Keller, the Republican consultant, said he sees political incentive for Marshall and other lawmakers to focus on the issue of natural immunity. That calls into question the policies of the Biden administration without attacking vaccines, Keller said.
“Smart Republicans realize that there is a certain level of constituency trust in the vaccine,” he adds.
Marshall says that as an obstetrician and as the director of a local health department, he followed CDC guidelines on matters such as flu vaccines for pregnant women, but says he lost confidence in the agency because of its mixed messages about use. of masks at the beginning of the pandemic. “It was a difficult time for the CDC. It was difficult for all of us ”.
Dr. Leanna Wen, an ER doctor and former health commissioner in Baltimore, said vaccine mandates “are clearly effective” in containing COVID-19.
“Vaccination is what we have because the price of getting immunity through a natural infection is too high,” Wen said, adding that she fears that people are going to do something similar to the “chicken pox parties” that some parents had. for your children. “We certainly don’t want a policy that could lead people to choose to be infected.”
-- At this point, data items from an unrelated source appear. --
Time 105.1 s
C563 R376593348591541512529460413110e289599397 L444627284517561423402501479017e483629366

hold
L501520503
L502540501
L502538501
Sabrina Pass, who lives in a small town northwest of Fort Riley, Kansas, says she supports Marshall’s positions and said a candidate’s willingness to actively oppose vaccine mandates will be important to her. Pass, 37, is a Department of Defense employee, mother of two teenage girls, and a registered Republican. He says he finds the protests against the mandatory use of masks in schools admirable.
But Beth Oller, a primary care physician in Northwest Kansas’ Rooks County, said she’s frustrated that Marshall’s medical degree is one of the reasons why patients who normally trust her resist her advice to get vaccinated. Noting that “I don’t think he’s really that stupid,” he said he knows how immunity works and why people need flu shots and tetanus boosters.
“You should be ashamed of yourself,” Oller said.